Sept. 15 (Bloomberg) -- Oil traded near a two-day low in New York as signals that U.S. fuel demand is weakening countered optimism that European leaders will step up efforts to resolve the region’s sovereign debt crisis.
Futures were little changed after slipping as much as 0.4 percent. Gasoline stockpiles rose 1.94 million barrels last week, the biggest gain since June, according to the Energy Department. Supplies of distillate fuel, a category that includes heating oil and diesel, increased to the highest level since February. Equities and the euro climbed after German and French leaders said they are “convinced” Greece will remain in the single currency.
Crude for October delivery was at $88.80 a barrel, down 11 cents, in electronic trading on the New York Mercantile Exchange at 10:23 a.m. Sydney time.

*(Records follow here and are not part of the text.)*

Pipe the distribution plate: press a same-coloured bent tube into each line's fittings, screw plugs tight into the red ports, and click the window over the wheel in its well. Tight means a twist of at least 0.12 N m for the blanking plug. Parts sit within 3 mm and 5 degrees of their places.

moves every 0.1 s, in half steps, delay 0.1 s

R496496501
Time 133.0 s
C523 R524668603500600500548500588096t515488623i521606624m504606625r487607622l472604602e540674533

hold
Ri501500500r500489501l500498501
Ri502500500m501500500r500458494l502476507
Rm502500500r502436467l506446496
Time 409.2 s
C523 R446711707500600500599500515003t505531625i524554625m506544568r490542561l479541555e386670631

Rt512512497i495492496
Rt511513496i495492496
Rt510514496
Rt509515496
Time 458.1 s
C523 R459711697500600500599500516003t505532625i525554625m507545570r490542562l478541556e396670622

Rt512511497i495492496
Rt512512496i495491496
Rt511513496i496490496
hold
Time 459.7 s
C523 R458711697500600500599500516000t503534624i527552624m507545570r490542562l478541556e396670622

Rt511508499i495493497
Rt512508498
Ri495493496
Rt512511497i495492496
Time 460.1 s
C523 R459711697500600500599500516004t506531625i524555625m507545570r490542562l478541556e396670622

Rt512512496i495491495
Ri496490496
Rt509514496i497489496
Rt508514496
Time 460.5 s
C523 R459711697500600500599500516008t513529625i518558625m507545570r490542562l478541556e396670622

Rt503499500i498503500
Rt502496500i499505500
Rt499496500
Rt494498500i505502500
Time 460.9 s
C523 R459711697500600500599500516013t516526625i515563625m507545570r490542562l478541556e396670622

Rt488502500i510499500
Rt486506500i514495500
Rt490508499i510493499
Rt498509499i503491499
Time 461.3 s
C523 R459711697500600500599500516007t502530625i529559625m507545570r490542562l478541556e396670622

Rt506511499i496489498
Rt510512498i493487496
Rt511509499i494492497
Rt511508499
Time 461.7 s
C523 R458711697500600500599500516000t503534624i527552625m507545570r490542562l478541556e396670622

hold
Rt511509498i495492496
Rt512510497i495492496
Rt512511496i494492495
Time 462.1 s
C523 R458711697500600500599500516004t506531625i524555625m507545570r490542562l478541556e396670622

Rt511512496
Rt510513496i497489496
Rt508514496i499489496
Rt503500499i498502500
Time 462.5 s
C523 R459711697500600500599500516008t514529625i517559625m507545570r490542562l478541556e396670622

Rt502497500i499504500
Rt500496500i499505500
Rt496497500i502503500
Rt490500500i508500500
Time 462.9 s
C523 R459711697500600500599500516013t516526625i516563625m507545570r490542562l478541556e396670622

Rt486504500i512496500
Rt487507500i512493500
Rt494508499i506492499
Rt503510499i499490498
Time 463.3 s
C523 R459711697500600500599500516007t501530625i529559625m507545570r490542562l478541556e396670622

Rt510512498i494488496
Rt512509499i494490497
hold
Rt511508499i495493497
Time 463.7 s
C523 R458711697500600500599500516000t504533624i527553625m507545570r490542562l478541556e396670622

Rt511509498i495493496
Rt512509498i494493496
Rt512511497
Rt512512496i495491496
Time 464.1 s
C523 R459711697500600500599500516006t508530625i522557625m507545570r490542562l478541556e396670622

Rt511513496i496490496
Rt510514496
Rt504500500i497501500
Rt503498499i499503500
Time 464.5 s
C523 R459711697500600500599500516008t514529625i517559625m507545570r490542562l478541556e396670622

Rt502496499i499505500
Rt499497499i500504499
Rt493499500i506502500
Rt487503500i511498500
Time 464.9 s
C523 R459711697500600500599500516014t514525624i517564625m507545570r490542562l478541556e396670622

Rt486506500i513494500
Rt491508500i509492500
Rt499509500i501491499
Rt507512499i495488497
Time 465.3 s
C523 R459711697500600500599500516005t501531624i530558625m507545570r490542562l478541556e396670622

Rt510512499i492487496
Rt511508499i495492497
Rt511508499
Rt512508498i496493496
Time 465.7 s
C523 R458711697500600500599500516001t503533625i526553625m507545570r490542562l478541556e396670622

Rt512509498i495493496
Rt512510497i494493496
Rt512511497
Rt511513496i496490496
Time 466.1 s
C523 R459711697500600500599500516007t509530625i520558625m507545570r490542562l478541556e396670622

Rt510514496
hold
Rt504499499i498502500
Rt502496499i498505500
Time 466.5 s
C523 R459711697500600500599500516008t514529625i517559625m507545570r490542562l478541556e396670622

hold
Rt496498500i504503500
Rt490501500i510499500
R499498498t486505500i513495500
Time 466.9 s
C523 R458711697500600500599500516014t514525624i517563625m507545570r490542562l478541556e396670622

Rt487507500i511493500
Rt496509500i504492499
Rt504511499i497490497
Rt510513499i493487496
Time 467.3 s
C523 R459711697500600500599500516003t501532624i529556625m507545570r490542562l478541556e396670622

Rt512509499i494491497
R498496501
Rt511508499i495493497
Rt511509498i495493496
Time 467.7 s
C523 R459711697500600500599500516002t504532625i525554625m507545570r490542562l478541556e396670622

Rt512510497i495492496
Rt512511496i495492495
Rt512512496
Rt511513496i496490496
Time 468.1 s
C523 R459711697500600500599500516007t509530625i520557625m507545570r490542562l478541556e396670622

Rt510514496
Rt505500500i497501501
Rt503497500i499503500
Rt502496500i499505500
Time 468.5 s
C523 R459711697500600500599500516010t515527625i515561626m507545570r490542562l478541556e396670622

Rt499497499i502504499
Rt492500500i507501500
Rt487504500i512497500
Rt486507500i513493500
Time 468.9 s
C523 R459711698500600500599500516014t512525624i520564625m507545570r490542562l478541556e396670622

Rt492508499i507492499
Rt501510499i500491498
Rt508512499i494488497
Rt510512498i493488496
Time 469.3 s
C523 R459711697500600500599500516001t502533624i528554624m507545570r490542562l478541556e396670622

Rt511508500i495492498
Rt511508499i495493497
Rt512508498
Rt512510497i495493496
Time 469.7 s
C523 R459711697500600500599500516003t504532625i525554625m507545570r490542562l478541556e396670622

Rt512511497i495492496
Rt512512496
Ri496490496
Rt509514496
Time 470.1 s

The contract yesterday slid $1.30, or 1.4 percent, to $88.91. Prices are up 17 percent the past year.
Brent oil for October rose 1 cent to $112.41 a barrel on the London-based ICE Futures Europe exchange yesterday. The European benchmark contract was at a premium of $23.49 to U.S. futures, compared with a record $26.87 on Sept. 6.
U.S. gasoline stockpiles were forecast to fall, according to a Bloomberg News survey of analysts. Consumption of the motor fuel dropped 1.2 percent to 8.85 million barrels a day in the week ended Sept. 9, the lowest since May, the Energy Department report shows.
Angela Merkel and Nicolas Sarkozy, the leaders of Europe’s two biggest economies, issued a statement yesterday following a telephone conversation with Greek Prime Minister George Papandreou. Papandreou committed to meet deficit-reduction targets demanded as a condition for an international bailout, according to statements from governments in Athens, Berlin and Paris.